The changes through adaptation in TRA (area 1) or in FRA (area 2) affect also the other adaptation area. This way the adaptation data with false air of 10% and after running through the various adaptation areas may look like this:

Example:

Area 1:
TRA: 0.165
TRA2: 0.167
Button 1 or N

or:

Area 1:
FRA: 1.06
FRA2: 1.07
Button 1 or N

The maximal adjustment of the 02S System is 25% in the direction toward rich and 25% toward lean. Therefore an incorrect fuel/air mixture can be briefly corrected by the 02S System in the direction of rich as well as in the direction of lean. For corrections of longer duration, the adaptation takes care of the correction. This correction factor remains stored in the ECM until the ECM is disconnected from permanent plus.

Changes in the fuel/air ratio caused by fuel tank ventilation is corrected by an additional adaptation factor (FTEA).

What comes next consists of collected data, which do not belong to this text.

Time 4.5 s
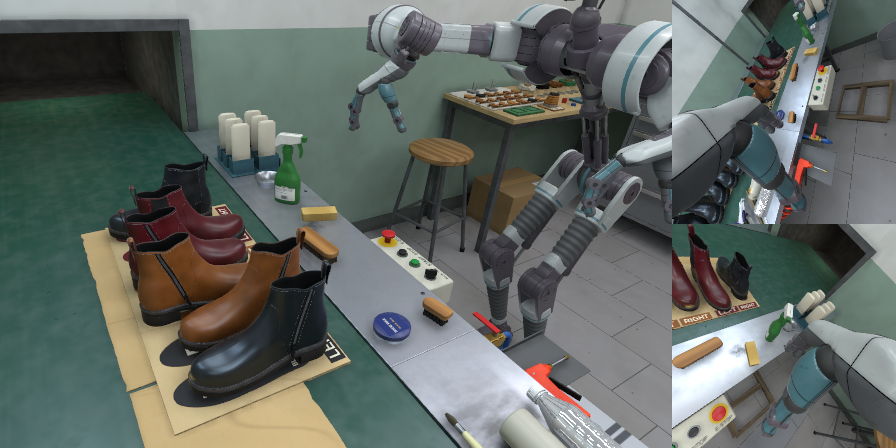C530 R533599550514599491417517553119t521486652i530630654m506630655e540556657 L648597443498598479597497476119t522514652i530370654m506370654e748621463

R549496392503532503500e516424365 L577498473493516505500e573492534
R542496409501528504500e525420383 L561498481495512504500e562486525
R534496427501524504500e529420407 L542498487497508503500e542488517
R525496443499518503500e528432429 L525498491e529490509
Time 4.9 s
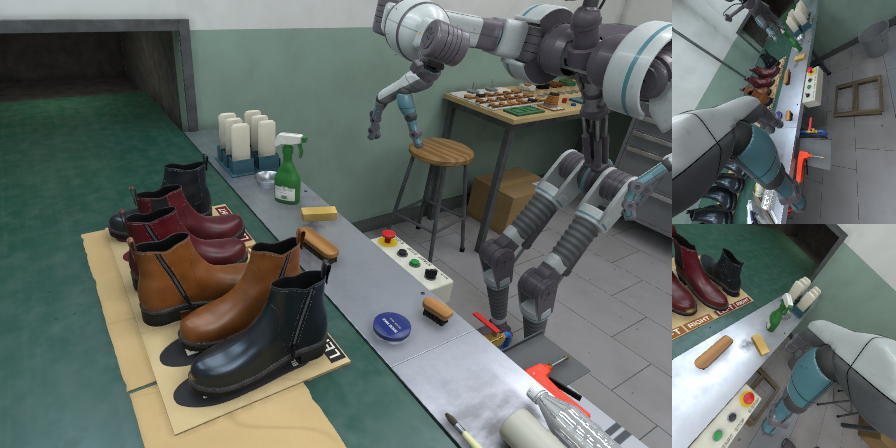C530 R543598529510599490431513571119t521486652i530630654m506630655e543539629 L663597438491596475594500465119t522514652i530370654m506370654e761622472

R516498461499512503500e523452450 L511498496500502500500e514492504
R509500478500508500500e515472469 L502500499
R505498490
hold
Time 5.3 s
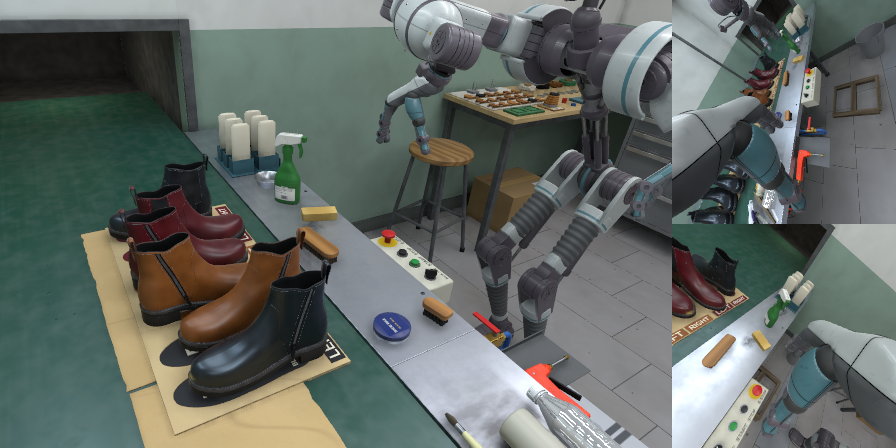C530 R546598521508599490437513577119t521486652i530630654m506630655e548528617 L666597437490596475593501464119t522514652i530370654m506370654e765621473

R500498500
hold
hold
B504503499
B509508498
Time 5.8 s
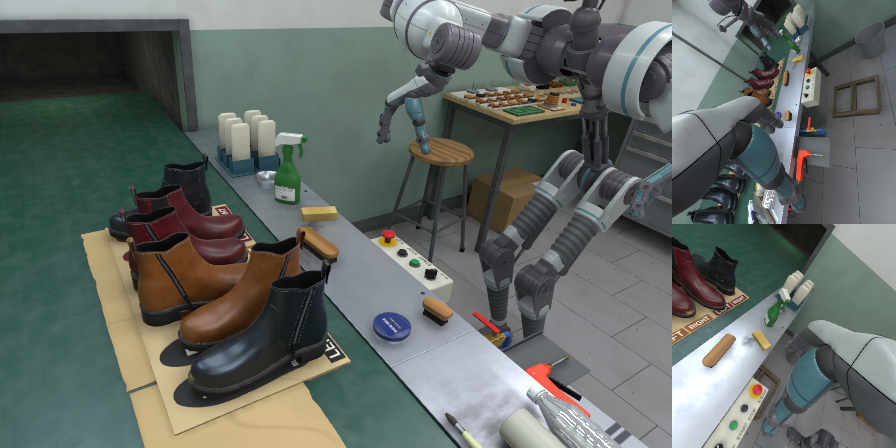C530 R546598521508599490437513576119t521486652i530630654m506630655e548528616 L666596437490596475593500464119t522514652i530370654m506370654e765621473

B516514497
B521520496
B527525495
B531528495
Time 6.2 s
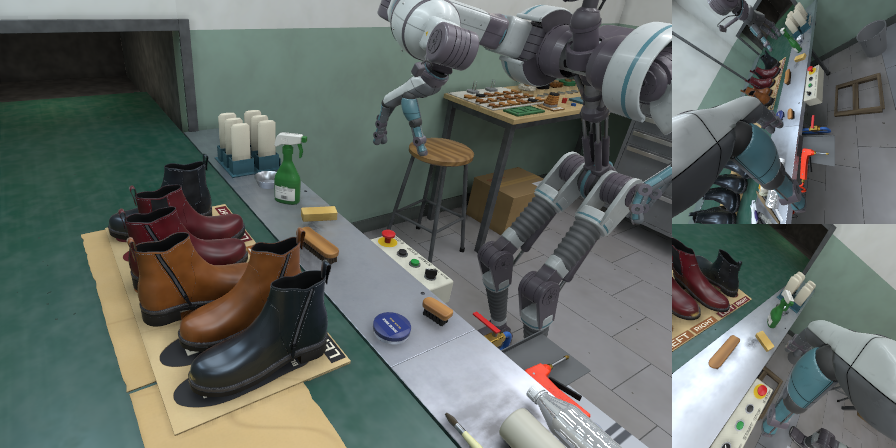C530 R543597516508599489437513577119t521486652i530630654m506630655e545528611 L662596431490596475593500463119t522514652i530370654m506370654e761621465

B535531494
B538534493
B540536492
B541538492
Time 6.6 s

This way the adaptation value for fuel tank ventilation (FTEA) at high absorption of the EVAP Canister could look like this:

Example:

Fuel tank ventilation:
FTEA: 0.93
Button 1 or N

Between the individual adaptation phases, which could be at intervals of 250 sec. or 650 sec. and which are dependent on the last applicable correction factor, a purge phase for the EVAP Canister is programmed.





Should the corrections for the fuel/air mixture caused by the adaptation be so large that it reaches the adaptation threshold a fault will be recorded in the ECM.

NOTE: Map changes at full load (FRA) react multiplicatively, map changes in the idle range (TRA) react additively.